On receipt of 15 ratifications, the International Solar Alliance (ISA) Framework Agreement entered into force on the 6th December, 2017 thereby making ISA a de jure treaty based international intergovernmental organisation.

  • So far 19 countries have ratified and 48 countries have signed the ISA Framework Agreement.
  • In one of its first outreach programmes post-ratification, the ISA hosted a two Day Event ‘International Solar Alliance Forum’ during 17-18th January, 2018 at the Future World Energy Summit (WFES) 2018

Key facts:

  • Minister of State (IC) for Power and New & Renewable Energy, Government of India congratulated ISA for organising the ISA Forum as its first overseas outreach activity.
  • Stated that over the years the Renewable Energy has become cheaper and is set to replace conventional energy, which is a healthy development, and added that India has one of the fastest growing Renewable Energy programmes in the World and the country would achieve its target of 175 GW of installed Renewable Energy capacity well before 2020.
  • The Ministerial Plenary was followed by three technical panel discussions: ISA a Trillion Dollar Opportunity; Networking of R&D Institutions in ISA Countries for Solar Innovation, Incubation & Start-Ups; and Best Practices for Solar Capacity Building in ISA Countries. These sessions were attended by Energy Ministers, policymakers, Multilateral Banks & Finance Institutions, R&D Institutions & Innovators, solar project developers and manufacturers, investors and other stakeholders.
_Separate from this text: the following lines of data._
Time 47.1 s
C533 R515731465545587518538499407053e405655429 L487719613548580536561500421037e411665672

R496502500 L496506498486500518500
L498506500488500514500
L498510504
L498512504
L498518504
  • The Paris Declaration establishes ISA as an alliance dedicated to the promotion of solar energy among its member countries. The ISA’s major objectives include global deployment of over 1,000GW of solar generation capacity and mobilisation of investment of over US$ 1000 billion into solar energy by 2030.
  • As an action-oriented organisation, the ISA brings together countries with rich solar potential to aggregate global demand, thereby reducing prices through bulk purchase, facilitating the deployment of existing solar technologies at scale, and promoting collaborative solar R&D and capacity building.
  • When the ISA Framework Agreement entered into force on December 6th, 2017, ISA formally became a de-jure treaty based International Intergovernmental Organization, headquartered at Gurugram, India.
  • As of now the ISA Framework Agreement has been signed by 48 countries, with 19 of them also depositing the instruments of ratification with the Ministry of External Affairs, Government of India. For further details please visit ISA website http://isolaralliance.org.

World Energy Summit:

  • The annual World Future Energy Summit (WFES) is the foremost platform dedicated to the innovation and digitalisation trends that are key to transformation in the global energy mix. Located in Abu Dhabi,
  • WFES is a business-first exhibition for project developers, distributors, innovators, investors and purchasers from across the globe to come together and discover new solutions to the world’s growing energy challenges.
  • WFES brings together thousands of decision makers, policy makers, investors, experts and media with the following company profiles from over 175 countries to source cutting-edge technologies, network with solution providers and do business.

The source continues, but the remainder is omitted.